45話 マーレ邸の生活4
早速マーレ大叔母様の授業が始まった。
「今日はマリアさんの勉強してきた事を確認しながら、復習していきましょうか?」
「はい!」
マーレはマリアのお茶の飲み方、目上の人に対する態度や話し方、その時の使用人への接し方、また使用人への指示の出し方、こっそり使用人に頼むやり方など細かくチェックしていく。

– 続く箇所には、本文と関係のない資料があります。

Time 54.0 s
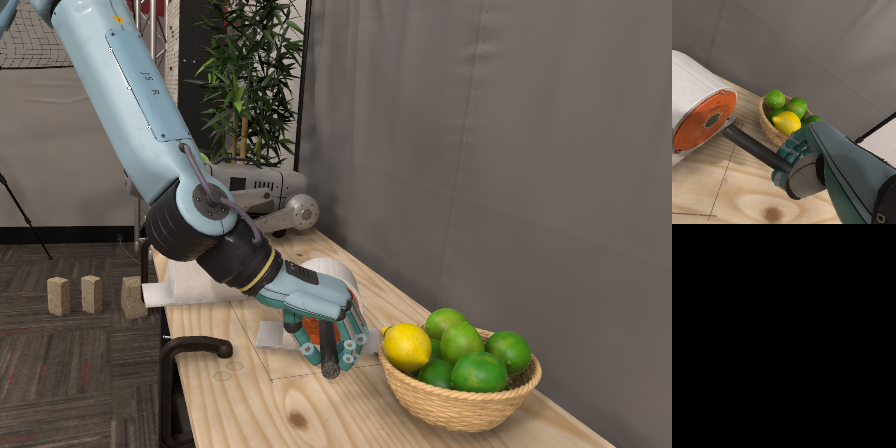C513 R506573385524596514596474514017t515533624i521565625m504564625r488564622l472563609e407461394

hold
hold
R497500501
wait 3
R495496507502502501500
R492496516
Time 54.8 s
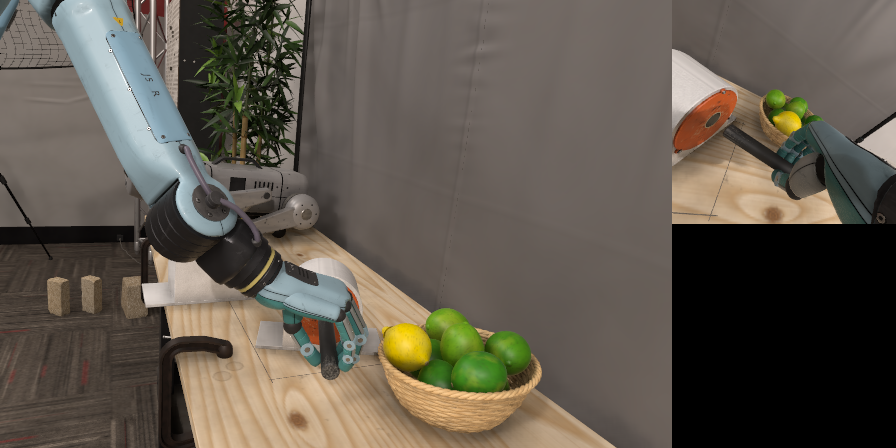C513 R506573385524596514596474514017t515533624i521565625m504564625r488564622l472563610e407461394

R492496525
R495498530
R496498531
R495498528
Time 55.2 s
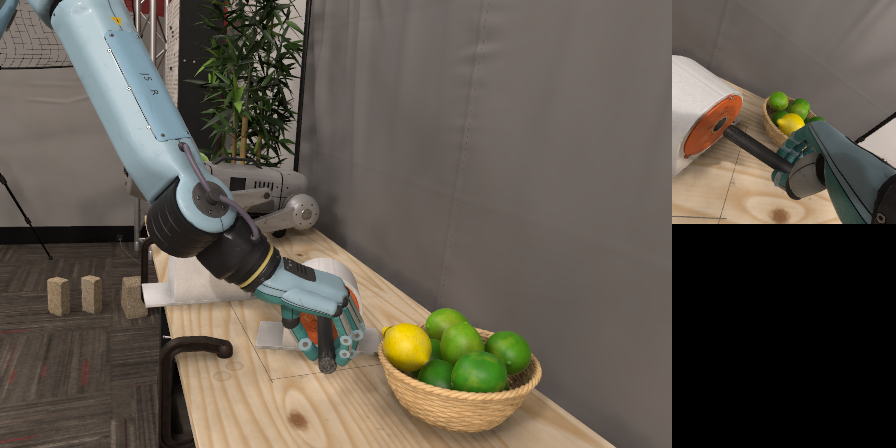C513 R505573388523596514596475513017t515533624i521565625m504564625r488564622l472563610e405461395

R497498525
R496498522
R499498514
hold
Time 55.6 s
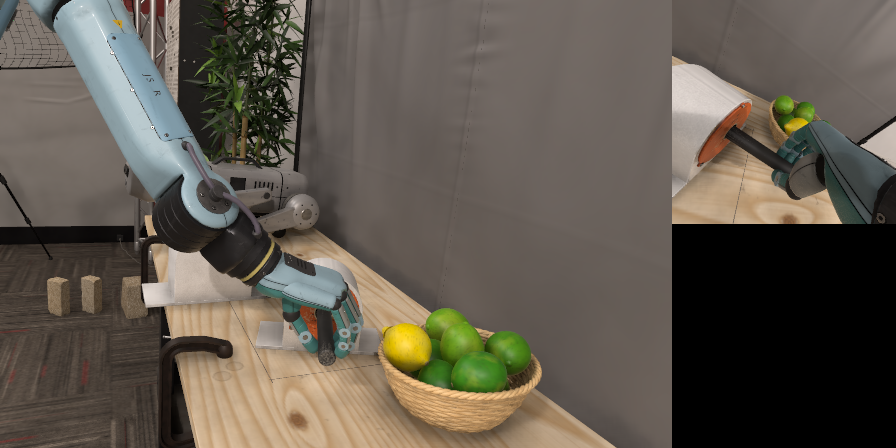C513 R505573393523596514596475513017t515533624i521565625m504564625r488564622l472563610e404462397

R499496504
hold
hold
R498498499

マリアはこういう時は、演劇だと思い、今まで教えてもらった通りに実績していった。
「う〜ん。やっぱり教える事は無さそうね。後は本番で緊張無くできるかどうかね。」
「そうね、呼んでみようかしら?」
えっ?! 大叔母様が呼ぶと、どんな人達が来るんだろう?
マリアは凄く嫌な顔をしている。
「ふふふ、マリアちゃん顔に出てますね。顔に出やすいのかしら?」
「……。」
「大丈夫よ。男性は呼ばないから……私みたいな皺だらけの、萎びた顔の婆が来るだけよ。」
マリアはそっとマーレの顔に触れ、再生の魔法を掛けた。
老化によるものは治らないが、紫外線や表情による皺は治っていく。加齢により落ちた筋力は鍛えるしかないが、肌に付いたシミや皺は一時的に治っていた。
「何? 体が楽になったわ? 魔法なの?」
「うん、回復魔法を使ったの……。 鏡見てみて?」
今までは60代の顔だったが、肌だけは40代に若返っている。
「ちょっと待ってね。持ってきた化粧水、分けてあげるから。」
部屋に戻り、化粧水を小瓶に分け、水の魔力を込める。イメージは潤いだ。
ちょっと試しに自分に付けてみる。
おぉ、ひやっとしてるな〜。
気持ちだけでも込めとかないとね。
ポーションと化した化粧水である。
マリアはニコニコ顔で、マーレの部屋に戻り化粧水を渡す。
「はい、これを寝る前に塗ってね。 朝起きると肌がしっとりするからね。」
マーレの顔に塗ってあげる。
「信じられないわ。 夢じゃないかしら?」
「明日から顔の筋トレね。ちょっと試してみるね。」
マリアはマーレの頰に触りながら、|身体強化(筋肉)《フィジカル・エンチャント》を掛ける。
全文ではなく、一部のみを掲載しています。